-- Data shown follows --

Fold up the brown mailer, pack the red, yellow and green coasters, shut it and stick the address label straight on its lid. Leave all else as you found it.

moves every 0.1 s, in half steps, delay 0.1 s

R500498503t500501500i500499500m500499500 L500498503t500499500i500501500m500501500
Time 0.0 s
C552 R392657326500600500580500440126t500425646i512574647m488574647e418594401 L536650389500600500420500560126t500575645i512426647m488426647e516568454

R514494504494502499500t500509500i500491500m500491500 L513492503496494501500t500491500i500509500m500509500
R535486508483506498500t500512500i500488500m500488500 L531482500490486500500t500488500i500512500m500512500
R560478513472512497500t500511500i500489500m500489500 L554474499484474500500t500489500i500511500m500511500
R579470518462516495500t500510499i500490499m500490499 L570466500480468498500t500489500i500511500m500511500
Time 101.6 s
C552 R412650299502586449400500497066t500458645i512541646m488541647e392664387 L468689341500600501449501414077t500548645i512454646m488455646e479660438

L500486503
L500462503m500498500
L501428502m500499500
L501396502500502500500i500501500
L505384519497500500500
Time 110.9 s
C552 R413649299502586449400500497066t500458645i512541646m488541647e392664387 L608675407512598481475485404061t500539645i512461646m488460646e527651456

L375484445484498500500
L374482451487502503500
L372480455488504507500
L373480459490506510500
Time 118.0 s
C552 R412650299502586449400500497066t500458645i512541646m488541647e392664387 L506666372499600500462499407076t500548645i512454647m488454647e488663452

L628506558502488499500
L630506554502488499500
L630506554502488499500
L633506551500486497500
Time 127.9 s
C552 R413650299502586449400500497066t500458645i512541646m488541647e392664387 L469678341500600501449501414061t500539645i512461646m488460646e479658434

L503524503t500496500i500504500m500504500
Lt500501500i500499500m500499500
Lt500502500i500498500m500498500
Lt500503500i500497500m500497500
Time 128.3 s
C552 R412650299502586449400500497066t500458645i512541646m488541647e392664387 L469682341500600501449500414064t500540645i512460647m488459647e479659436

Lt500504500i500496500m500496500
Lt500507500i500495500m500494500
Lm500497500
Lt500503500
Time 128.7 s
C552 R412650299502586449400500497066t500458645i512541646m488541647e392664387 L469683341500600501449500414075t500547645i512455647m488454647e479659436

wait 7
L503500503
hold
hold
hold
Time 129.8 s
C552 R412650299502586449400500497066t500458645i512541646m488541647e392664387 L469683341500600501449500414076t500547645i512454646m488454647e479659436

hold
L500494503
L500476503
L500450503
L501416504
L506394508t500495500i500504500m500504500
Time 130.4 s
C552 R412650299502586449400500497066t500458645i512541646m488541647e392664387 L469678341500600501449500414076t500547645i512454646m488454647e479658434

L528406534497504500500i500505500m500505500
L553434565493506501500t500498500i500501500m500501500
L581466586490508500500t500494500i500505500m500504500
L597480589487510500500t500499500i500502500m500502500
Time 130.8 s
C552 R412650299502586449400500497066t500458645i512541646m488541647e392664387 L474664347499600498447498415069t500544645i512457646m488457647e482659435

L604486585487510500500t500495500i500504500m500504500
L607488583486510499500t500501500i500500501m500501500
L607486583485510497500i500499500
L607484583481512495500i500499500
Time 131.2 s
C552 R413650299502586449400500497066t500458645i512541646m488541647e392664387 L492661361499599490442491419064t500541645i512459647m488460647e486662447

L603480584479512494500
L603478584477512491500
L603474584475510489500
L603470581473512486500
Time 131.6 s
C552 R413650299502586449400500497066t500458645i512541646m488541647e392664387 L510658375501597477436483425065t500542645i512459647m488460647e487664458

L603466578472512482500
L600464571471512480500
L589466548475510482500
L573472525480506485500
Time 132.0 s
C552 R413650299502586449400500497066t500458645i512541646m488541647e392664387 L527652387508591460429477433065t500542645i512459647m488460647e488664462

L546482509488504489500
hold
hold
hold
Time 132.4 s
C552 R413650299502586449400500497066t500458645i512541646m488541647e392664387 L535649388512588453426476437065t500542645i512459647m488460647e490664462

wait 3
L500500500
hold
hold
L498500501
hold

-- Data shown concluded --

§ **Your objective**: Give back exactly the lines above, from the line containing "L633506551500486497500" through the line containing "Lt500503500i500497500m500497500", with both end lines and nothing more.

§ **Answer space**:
L633506551500486497500
Time 127.9 s
C552 R413650299502586449400500497066t500458645i512541646m488541647e392664387 L469678341500600501449501414061t500539645i512461646m488460646e479658434

L503524503t500496500i500504500m500504500
Lt500501500i500499500m500499500
Lt500502500i500498500m500498500
Lt500503500i500497500m500497500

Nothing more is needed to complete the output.